How studying clouds can improve climate models
Associated researcher Kara Lamb grew up reading his father’s American Scientist magazines. She absorbed everything she could about quantum physics and for a time thought she would study it for the rest of her career. But in 2008, after Lamb completed his master’s degree on the subject, the urgency of the climate crisis loomed ever larger. The Intergovernmental Panel on Climate Change has just published its fourth assessment report, and the questions it raised about Earth’s systems were as complex as they were motivating, enough for Lamb to choose to redirect his doctorate and subsequent work to atmospheric science. Now at Columbia Engineering, Lamb is studying how machine learning methods can be used to better understand the microphysics of cirrus clouds.
Cirrus clouds form higher in the atmosphere than almost any other type of cloud, tens of thousands of feet above the ground. They form when water vapor is pushed into the stratosphere by rising warm, dry air, and then freezes due to low temperatures. The results are thin, feathery clouds made up of thousands to millions of ice crystals. These ice crystals – and their many different structures, shapes and sizes – influence the way cirrus clouds both reflect incoming sunlight and trap outgoing heat from Earth, also known as the radiative cloud effect.
Lamb is one of the first people to use machine learning to study the shape of ice crystals in cirrus clouds. By doing so, she hopes to shed light on how scientists account for clouds in climate models.
“Even though it seems like a small chunk, when you look at the sensitivity of climate models to cloud feedback, there’s quite a large spread across the climate models,” Lamb said.
machine learning could help remove this uncertainty by processing and generalizing new insights from vast expanses of ice crystal data at unprecedented speed. Traditionally, atmospheric scientists have had to come up with a set of mathematical equations, based on physical principles, to describe how a system – in this case, a cloud – works.
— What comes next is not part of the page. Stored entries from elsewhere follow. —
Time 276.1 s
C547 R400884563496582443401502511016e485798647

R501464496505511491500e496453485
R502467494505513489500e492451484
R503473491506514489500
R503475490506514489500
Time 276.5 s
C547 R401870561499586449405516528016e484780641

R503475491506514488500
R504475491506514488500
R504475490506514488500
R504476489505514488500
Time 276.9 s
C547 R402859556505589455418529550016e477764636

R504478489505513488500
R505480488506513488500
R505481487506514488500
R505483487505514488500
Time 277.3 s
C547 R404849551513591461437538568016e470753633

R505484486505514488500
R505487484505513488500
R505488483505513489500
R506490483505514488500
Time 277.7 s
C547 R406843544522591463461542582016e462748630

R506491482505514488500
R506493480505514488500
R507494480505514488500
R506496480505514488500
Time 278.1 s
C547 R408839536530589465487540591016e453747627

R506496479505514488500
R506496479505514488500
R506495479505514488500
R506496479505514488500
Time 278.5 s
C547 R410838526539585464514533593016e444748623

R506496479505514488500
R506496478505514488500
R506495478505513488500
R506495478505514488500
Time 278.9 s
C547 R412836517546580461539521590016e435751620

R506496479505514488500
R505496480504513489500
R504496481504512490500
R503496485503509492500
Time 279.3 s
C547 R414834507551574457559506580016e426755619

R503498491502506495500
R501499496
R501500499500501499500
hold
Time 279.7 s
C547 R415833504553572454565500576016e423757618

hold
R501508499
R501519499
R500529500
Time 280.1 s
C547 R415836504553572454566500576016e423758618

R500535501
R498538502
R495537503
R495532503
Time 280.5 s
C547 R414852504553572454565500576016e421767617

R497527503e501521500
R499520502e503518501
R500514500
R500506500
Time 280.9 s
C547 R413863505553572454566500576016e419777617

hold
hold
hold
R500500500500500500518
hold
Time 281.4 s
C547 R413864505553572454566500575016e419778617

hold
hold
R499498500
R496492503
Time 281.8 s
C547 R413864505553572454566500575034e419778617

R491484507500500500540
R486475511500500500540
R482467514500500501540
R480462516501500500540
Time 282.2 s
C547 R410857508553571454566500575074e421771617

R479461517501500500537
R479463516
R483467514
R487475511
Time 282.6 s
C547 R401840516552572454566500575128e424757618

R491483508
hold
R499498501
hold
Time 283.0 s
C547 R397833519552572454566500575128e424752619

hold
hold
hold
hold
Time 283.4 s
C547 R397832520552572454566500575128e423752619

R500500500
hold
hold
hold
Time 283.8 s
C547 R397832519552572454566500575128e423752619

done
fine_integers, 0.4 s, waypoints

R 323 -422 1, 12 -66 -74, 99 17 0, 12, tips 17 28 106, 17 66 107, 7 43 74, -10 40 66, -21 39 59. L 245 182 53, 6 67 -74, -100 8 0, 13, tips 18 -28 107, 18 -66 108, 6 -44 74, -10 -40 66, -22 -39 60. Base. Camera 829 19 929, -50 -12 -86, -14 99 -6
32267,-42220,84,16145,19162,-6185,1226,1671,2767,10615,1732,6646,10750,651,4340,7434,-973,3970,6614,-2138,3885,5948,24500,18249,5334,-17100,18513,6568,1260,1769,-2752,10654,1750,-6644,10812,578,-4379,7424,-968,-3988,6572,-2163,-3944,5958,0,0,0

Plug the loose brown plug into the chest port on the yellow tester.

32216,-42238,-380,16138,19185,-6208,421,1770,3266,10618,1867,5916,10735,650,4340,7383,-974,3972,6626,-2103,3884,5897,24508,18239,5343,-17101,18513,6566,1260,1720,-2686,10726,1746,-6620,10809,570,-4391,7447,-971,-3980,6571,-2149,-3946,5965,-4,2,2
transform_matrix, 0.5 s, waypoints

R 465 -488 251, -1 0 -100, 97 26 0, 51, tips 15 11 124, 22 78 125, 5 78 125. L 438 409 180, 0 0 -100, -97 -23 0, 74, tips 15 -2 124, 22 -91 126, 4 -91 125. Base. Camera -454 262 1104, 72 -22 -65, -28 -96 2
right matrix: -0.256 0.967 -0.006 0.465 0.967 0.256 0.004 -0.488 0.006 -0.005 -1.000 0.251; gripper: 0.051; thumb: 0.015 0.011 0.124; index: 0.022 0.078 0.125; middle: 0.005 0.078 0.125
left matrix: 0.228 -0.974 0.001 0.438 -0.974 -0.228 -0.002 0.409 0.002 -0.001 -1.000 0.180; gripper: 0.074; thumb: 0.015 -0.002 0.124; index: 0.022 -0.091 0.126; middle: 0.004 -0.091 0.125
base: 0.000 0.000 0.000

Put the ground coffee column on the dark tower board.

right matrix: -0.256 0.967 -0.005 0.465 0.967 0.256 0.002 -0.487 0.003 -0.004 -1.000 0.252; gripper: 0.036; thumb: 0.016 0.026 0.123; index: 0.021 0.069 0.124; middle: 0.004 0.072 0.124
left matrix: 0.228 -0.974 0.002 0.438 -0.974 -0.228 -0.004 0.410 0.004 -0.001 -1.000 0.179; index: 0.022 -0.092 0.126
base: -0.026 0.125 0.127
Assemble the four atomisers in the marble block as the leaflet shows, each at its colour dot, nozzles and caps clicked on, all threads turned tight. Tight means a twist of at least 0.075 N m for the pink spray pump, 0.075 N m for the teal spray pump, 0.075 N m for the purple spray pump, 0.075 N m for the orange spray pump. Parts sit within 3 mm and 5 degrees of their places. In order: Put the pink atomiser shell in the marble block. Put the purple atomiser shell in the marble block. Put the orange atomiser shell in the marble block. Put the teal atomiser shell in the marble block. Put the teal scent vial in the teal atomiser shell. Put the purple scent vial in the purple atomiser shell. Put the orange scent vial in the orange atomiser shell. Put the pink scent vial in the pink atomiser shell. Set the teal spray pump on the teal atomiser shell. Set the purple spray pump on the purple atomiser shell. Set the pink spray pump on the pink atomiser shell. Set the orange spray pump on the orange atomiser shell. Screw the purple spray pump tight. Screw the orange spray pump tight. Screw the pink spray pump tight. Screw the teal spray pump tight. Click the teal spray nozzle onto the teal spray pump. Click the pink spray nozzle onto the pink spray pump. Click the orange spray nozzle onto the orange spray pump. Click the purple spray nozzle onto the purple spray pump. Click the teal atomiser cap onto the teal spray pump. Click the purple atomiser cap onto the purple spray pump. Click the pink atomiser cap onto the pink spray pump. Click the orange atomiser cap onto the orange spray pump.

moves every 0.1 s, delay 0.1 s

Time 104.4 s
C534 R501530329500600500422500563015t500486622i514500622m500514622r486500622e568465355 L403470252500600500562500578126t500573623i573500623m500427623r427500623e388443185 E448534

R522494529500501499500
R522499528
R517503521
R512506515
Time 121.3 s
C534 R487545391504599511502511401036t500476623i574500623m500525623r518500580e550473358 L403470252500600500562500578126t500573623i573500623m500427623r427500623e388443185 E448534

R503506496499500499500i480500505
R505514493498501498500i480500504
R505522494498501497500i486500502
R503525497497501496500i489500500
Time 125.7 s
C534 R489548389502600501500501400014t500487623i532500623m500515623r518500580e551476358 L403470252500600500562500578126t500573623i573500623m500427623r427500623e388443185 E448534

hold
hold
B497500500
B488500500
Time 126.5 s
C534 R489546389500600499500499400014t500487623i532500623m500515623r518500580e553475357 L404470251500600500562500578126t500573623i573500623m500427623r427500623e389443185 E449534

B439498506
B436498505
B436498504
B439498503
This process can be slow, as scientists must iteratively compare models to observations and then adjust model parameters to improve performance. In contrast, machine learning can be used to learn directly from data; these algorithms build models by “training” on observations.
Pattern recognition is one of the many ways machine learning can integrate with cloud microphysics research. While previous research applying machine learning to ice crystal observations focused on classifying images based on the shape of ice crystals, Lamb plans to take it a step further and learn something about the process of ice growth directly from the images, using state-of-the-art technologies. methods developed by the machine learning scientific community. Now three months into the three-year project, Lamb is testing algorithms. Once the model is trained, Lamb estimates she will provide him with some 12 million different images for this project alone.
“Each data source gives us a different little part of the picture,” Lamb said. “This is where we want to use machine learning methods as well as statistics to try to figure out how to put all this information together.”
Most of the data Lamb uses comes from collaboration with other universities. For instance, Kara Sulia at the University of Albany compiled ice crystal observations from various aircraft measurement campaigns into a massive database. At Pennsylvania State University, Jerry Harington captured high-resolution images of ice crystals using a balloon instrument to collect and then freeze samples in liquid nitrogen. Other datasets come from large-scale “cloud chamber” experiments where cloud formation is simulated in a laboratory, allowing scientists to systematically study cirrus formation while testing different cloud conditions. aerosols, temperatures and pressures. Lamb uses cloud chamber data from his previous research at the University of Chicago, done in collaboration with researchers at the Karlsruhe Institute of Technology in Germany.
And yet, despite what all of this data shows, most climate models – including those used for the reports of the Intergovernmental Panel on Climate Change – make a basic assumption that ice crystals are spheres. That’s partly because the models are so large-scale that they have to rely on simplified, “computationally efficient” ways to represent complex processes, Lamb explained.
“The model should be something you can run in a fast enough time frame to get a response,” she said.
Applying machine learning could help minimize some of this tension between accuracy and efficiency. As Lamb makes progress in using machine learning to analyze ice crystal data, she is simultaneously collaborating with Marcus van Lier-Walqui at the Columbia Climate School Climate Systems Research Center and colleagues at the National Center for Atmospheric Research on another project focused on how to apply this kind of new knowledge to the Community Earth System Model. The project is in partnership with the Earth Learning Center with Artificial Intelligence and Physics (LEAP) and is the perfect complement to Lamb’s deeper investigation of cirrus clouds.
“If we want to understand the significance of the radiative effects of these clouds, we need to more accurately represent the shapes of their ice crystals in climate modelling,” Lamb said. “That’s one of the biggest uncertainties to resolve.”
Fortunately, the work of Lamb and his colleagues offers a promising start.